The shortage of water would cause increased conflict.

“There will be a war for water,” Cribb said.

About 33% of the world’s topsoil had been lost since 1975.

If soil loss continued at present rates it was estimated there was only another 48 years of topsoil left, Cribb said.

Science had been strangled for 25 years.

“There is a knowledge drought. There is just not enough knowledge going into the food system now like there was in the 1960s, 70s and 80s.

“It’s amazing that we humans spend more on ways to kill one another than we do on ways to feed one another.

“We need to turn that around. Peace requires a full platter,” Cribb said.

Between 30% and 50% of the world’s food was wasted or lost post-harvest.

“We need to deliver a system to recycle our food back into food production.

“I believe NZ will emerge as a knowledge centre,” he said.

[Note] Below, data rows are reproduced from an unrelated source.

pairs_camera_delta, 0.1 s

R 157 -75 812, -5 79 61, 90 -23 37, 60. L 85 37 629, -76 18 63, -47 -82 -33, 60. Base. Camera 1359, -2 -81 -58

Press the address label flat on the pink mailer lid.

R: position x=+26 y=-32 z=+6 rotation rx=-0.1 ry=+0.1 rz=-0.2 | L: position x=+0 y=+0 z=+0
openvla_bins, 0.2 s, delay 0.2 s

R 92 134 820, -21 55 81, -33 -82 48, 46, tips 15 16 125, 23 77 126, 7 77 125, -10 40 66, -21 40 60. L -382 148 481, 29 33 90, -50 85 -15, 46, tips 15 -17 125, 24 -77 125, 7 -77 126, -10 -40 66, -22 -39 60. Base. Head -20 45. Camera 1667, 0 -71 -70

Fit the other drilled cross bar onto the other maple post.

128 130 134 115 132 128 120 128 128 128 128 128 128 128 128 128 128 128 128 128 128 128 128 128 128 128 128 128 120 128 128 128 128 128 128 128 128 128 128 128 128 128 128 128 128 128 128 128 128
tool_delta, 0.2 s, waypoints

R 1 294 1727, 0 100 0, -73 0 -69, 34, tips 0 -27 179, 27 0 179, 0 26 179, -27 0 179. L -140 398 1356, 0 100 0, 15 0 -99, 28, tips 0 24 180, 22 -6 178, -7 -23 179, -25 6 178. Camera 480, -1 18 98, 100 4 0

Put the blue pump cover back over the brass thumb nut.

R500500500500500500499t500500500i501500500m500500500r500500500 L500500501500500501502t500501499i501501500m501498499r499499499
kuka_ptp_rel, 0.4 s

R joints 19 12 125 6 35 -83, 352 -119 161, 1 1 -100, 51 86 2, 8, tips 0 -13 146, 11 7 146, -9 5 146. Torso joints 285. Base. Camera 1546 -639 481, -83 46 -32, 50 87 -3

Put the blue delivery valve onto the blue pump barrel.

By 2050, with the right investment, urban culture would supply half the world’s food.

“That will relieve agriculture and pave the way for re-wilding half the world and instead of throwing farmers off the land society will pay them for being stewards of the land.”

Two people in three now died of a diet-related disease (The Lancet, 2012) with food killing six times more people than tobacco.

“We have a killer diet that can be preventable.”

By 2050 water plants, an algae boom, would be the world’s top crop for health food, stock feed, transport fuel, plastic textiles and chemicals, Cribb said.

There would be a new system that would ensure the world never ran out of food.

Cultured (synthetic) meats would take over.

“What we know as a sausage the consumer in 2100 won’t know as a sausage.

“We had the first synthetic sausage in 2011 and the first synthetic hamburger in 2013.

“It’s another area of food development that is coming whether we like it or not,” Cribb said.

But the opportunities for NZ, as the world’s centre of expertise in water, soil and landscape management, to be a world leader in the age of food had never been better.

“NZ has major water knowledge, is an innovative technology exporter in the field of intensive agriculture and as a pioneer of high-value farming systems you are designers of a healthy sustainable world diet.

“You have got to give your farmers a pay rise,” Cribb said.